Feline hyperthyroidism has become the most common endocrine disorder in older cats (mean 13 years of age, range 4 to 20 years of age (Nelson, 2007)) since the first case was described in 1979 (Peterson et al, 1979). The most recent epidemiological survey reported a prevalence of 21% of 508 cats 10 years of age or older in the greater Dublin area, Ireland (Gallagher and Mooney, 2013). Pedigree cats are under represented and there is no gender bias (Nelson, 2007). Feline hyperthyroidism is the result of over-production of thyroxine by one or more tumours of thyroid tissue. The normal feline thyroid gland is composed of two lobes located laterally on either side of the proximal trachea. Rarely, ectopic thyroid tissue can arise from the base of the tongue to the mediastinum (Patnaik et al, 2000). The loose attachments to the trachea allow enlarging adenomas or carcinomas to reach and enter the cranial thoracic inlet as a result of the effect of gravity. Most tumours are benign adenomas, with carcinomas accounting for fewer than 2% of cases (Peterson and Broome, 2014). However, a recent study of 2096 hyperthyroid cats referred for radioiodine treatment has suggested that this prevalence can reach 19.3% in cats treated with oral methimazole for 4 or more years (Peterson et al, 2015). The authors concluded that their study provides evidence that feline hyperthyroidism is a condition that progresses over time, with enlargement of tumours and transformation to malignancy, which cannot be arrested by medical management. The role of methimazole in this process, if any, requires further study. However, they acknowledged that their study population may not be representative of the whole population of cats managed with methimazole.

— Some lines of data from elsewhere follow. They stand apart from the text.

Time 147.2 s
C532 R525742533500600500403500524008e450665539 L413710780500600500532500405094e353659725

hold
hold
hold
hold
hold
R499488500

Benign adenomas vary in size from 1 mm to 30 mm, sometimes showing extensive cystic change (Figure 1), and between 70 and 75% of cases are bilateral. The potential for mediastinal thyroid tissue, and for cervical thyroid tumours to reach appreciable size and gravitate through the cranial thoracic inlet, accounts for between 2 and 20% of cases having ectopic tumours within the thoracic cavity (Hibbert et al, 2009; Peterson and Broome, 2014). Clinical signs of thyrotoxicosis include weight loss, polyphagia, tachycardia, palpable goitre, polydipsia and polyuria, diarrhoea and vomiting. Secondary changes commonly encountered include hepatopathy, secondary left ventricular hypertrophy and behavioural changes including restlessness and aggression. However, these changes are not readily apparent in the early stages and feline hyperthyroidism is a condition frequently underdiagnosed with up to 10% of older cats subclinically hyperthyroid (Sparkes, 2012; Gallagher and Mooney, 2013). Left untreated, hyperthyroidism will shorten lifespan through congestive heart failure, thromboembolic disease, starvation, behavioural change (such as accidental injuries resulting from extreme restlessness) or from other causes. A palpable goitre is observed in most cases, but this is not pathognomonic of feline hyperthyroidism (Norsworthy et al, 2002). Feline hyperthyroidism is more likely as the size of the goitre increases (Boretti et al, 2009), and with practice good correlation between observers can be achieved (Paepe et al, 2008). A straightforward diagnosis can be confirmed by demonstration of total T4 above normal range. Some diagnoses may rely on demonstration of free T4 above normal range, when total T4 is in high euthyroid (normal) range. Severely depressed levels of thyroid stimulating hormone (TSH) can support a diagnosis of feline hyperthyroidism, but this is not yet validated in the cat (Peterson, 2013). Specialist imaging including scintigraphy and ultrasound are useful but not commonly used (Broome, 2006; Barberet et al, 2010). Fine-needle aspirate biopsy can be mis-representative since both benign and malignant tumours can be found in the same thyroid lobe (Hibbert et al, 2009).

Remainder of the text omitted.